MobiLlama-05B is a Small Language Model with **0.5 billion** parameters. It was trained using the Amber data sources [Amber-Dataset](https://huggingface.co/datasets/LLM360/AmberDatasets). 


## Model Description

- **Model type:** Small Language Model (SLM) built using the architecture design of LLaMA-7B 
- **Language(s) (NLP):** English
- **License:** Apache 2.0
- **Resources for more information:**
  - [Training Code](https://github.com/LLM360/amber-train)
  - [Data Preparation](https://github.com/LLM360/amber-data-prep)
  - [Metrics](https://github.com/LLM360/Analysis360)
  - [Fully processed Amber pretraining data](https://huggingface.co/datasets/LLM360/AmberDatasets)

 
## How to Use

MobiLlama-05B has been integrated in the development version (4.37.0.dev) of `transformers`. Until the official version is released through `pip`, ensure that you are doing one of the following:

* When loading the model, ensure that `trust_remote_code=True` is passed as an argument of the `from_pretrained()` function.

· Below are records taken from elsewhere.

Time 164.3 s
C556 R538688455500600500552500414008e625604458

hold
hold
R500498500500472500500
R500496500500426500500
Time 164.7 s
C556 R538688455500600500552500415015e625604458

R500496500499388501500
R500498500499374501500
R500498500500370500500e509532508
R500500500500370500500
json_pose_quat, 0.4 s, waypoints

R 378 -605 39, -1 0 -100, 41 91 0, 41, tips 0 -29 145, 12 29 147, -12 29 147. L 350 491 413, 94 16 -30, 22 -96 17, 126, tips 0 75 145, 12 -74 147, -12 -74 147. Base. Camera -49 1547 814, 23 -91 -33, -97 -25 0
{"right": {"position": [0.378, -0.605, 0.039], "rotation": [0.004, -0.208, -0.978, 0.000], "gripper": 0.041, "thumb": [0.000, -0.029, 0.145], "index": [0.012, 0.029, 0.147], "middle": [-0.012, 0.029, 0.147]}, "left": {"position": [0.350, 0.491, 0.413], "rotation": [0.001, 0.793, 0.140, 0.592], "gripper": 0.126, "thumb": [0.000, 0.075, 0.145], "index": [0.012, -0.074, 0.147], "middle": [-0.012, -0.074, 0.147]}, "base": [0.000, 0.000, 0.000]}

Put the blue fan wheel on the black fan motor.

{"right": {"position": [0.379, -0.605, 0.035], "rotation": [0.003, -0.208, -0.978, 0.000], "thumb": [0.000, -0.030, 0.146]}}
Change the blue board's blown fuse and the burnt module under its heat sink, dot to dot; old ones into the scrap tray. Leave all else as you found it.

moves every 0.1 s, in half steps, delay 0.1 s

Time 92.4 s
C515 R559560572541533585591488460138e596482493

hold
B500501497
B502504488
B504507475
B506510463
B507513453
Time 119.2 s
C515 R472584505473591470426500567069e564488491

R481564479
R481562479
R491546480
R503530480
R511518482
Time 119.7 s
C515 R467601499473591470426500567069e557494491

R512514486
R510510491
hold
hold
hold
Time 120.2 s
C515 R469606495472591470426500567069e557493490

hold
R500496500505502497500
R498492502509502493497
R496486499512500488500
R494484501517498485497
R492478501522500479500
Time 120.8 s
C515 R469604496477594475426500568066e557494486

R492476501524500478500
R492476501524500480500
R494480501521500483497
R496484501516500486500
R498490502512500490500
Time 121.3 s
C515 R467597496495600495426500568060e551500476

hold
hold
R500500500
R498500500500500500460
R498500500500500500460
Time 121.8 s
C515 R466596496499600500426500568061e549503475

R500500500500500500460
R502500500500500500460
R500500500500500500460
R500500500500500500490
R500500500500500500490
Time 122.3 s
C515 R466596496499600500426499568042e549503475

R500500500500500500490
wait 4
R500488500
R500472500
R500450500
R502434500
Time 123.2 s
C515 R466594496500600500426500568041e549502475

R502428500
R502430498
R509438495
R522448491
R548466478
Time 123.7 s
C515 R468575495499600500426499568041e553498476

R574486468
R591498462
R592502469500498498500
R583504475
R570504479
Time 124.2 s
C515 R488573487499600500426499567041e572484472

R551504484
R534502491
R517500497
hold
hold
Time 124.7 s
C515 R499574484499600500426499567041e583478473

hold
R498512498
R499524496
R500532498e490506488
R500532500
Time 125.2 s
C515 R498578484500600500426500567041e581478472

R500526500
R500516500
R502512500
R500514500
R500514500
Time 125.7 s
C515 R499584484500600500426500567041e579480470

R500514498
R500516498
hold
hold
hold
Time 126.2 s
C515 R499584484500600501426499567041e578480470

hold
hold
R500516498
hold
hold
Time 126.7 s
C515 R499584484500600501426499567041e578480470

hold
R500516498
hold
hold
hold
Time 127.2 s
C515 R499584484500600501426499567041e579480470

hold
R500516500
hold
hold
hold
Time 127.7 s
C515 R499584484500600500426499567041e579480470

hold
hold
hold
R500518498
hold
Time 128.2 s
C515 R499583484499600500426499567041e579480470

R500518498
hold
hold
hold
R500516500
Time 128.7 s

* Update your local `transformers` to the development version: `pip uninstall -y transformers && pip install git+https://github.com/huggingface/transformers`. The previous command is an alternative to cloning and installing from the source.

The current `transformers` version can be verified with: `pip list | grep transformers`.

To load a specific checkpoint, simply pass a revision with a value between `"ckpt_000"` and `"ckpt_358"`. If no revision is provided, it will load `"ckpt_359"`, which is the final checkpoint.

```python
import torch
from transformers import AutoModelForCausalLM, AutoTokenizer

torch.set_default_device("cuda")

model = AutoModelForCausalLM.from_pretrained("MBZUAI/MobiLlama-05B", torch_dtype="auto", trust_remote_code=True)
tokenizer = AutoTokenizer.from_pretrained("MBZUAI/MobiLlama-05B", trust_remote_code=True)

text = "Write a C language program to find fibonnaci series?"
input_ids = tokenizer(text, return_tensors="pt").to('cuda').input_ids
outputs = model.generate(input_ids, max_length=1000, repetition_penalty=1.2, pad_token_id=tokenizer.eos_token_id)
print(tokenizer.batch_decode(outputs[:, input_ids.shape[1]:-1])[0].strip())

```

## Intended Uses

Given the nature of the training data, the MobiLlama-05B model is best suited for prompts using the QA format, the chat format, and the code format.